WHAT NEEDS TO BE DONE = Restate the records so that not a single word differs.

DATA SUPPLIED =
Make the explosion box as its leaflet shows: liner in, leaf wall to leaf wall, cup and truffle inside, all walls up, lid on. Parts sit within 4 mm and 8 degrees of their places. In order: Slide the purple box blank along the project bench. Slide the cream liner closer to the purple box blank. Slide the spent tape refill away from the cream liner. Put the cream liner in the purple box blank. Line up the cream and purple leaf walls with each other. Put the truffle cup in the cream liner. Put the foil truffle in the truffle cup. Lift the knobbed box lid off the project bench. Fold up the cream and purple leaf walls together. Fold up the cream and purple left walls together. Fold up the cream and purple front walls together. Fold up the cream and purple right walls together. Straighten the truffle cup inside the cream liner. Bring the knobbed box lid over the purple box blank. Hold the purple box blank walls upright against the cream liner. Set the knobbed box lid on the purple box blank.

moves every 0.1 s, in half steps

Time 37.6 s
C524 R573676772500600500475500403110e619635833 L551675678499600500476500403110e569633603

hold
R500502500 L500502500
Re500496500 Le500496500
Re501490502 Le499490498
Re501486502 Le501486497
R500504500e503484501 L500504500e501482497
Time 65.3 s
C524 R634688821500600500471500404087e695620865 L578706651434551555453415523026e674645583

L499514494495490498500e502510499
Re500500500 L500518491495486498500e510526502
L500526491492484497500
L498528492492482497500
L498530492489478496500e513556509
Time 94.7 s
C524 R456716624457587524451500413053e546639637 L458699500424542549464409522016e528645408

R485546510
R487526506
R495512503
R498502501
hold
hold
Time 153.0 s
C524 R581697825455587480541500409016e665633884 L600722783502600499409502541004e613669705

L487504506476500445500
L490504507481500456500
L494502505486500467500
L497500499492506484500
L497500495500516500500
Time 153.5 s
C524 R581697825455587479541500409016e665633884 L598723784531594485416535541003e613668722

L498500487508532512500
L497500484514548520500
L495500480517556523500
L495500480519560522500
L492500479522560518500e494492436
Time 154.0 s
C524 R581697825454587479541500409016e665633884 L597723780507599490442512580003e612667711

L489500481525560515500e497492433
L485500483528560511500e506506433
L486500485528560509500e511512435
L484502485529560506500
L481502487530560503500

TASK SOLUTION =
Make the explosion box as its leaflet shows: liner in, leaf wall to leaf wall, cup and truffle inside, all walls up, lid on. Parts sit within 4 mm and 8 degrees of their places. In order: Slide the purple box blank along the project bench. Slide the cream liner closer to the purple box blank. Slide the spent tape refill away from the cream liner. Put the cream liner in the purple box blank. Line up the cream and purple leaf walls with each other. Put the truffle cup in the cream liner. Put the foil truffle in the truffle cup. Lift the knobbed box lid off the project bench. Fold up the cream and purple leaf walls together. Fold up the cream and purple left walls together. Fold up the cream and purple front walls together. Fold up the cream and purple right walls together. Straighten the truffle cup inside the cream liner. Bring the knobbed box lid over the purple box blank. Hold the purple box blank walls upright against the cream liner. Set the knobbed box lid on the purple box blank.

moves every 0.1 s, in half steps

Time 37.6 s
C524 R573676772500600500475500403110e619635833 L551675678499600500476500403110e569633603

hold
R500502500 L500502500
Re500496500 Le500496500
Re501490502 Le499490498
Re501486502 Le501486497
R500504500e503484501 L500504500e501482497
Time 65.3 s
C524 R634688821500600500471500404087e695620865 L578706651434551555453415523026e674645583

L499514494495490498500e502510499
Re500500500 L500518491495486498500e510526502
L500526491492484497500
L498528492492482497500
L498530492489478496500e513556509
Time 94.7 s
C524 R456716624457587524451500413053e546639637 L458699500424542549464409522016e528645408

R485546510
R487526506
R495512503
R498502501
hold
hold
Time 153.0 s
C524 R581697825455587480541500409016e665633884 L600722783502600499409502541004e613669705

L487504506476500445500
L490504507481500456500
L494502505486500467500
L497500499492506484500
L497500495500516500500
Time 153.5 s
C524 R581697825455587479541500409016e665633884 L598723784531594485416535541003e613668722

L498500487508532512500
L497500484514548520500
L495500480517556523500
L495500480519560522500
L492500479522560518500e494492436
Time 154.0 s
C524 R581697825454587479541500409016e665633884 L597723780507599490442512580003e612667711

L489500481525560515500e497492433
L485500483528560511500e506506433
L486500485528560509500e511512435
L484502485529560506500
L481502487530560503500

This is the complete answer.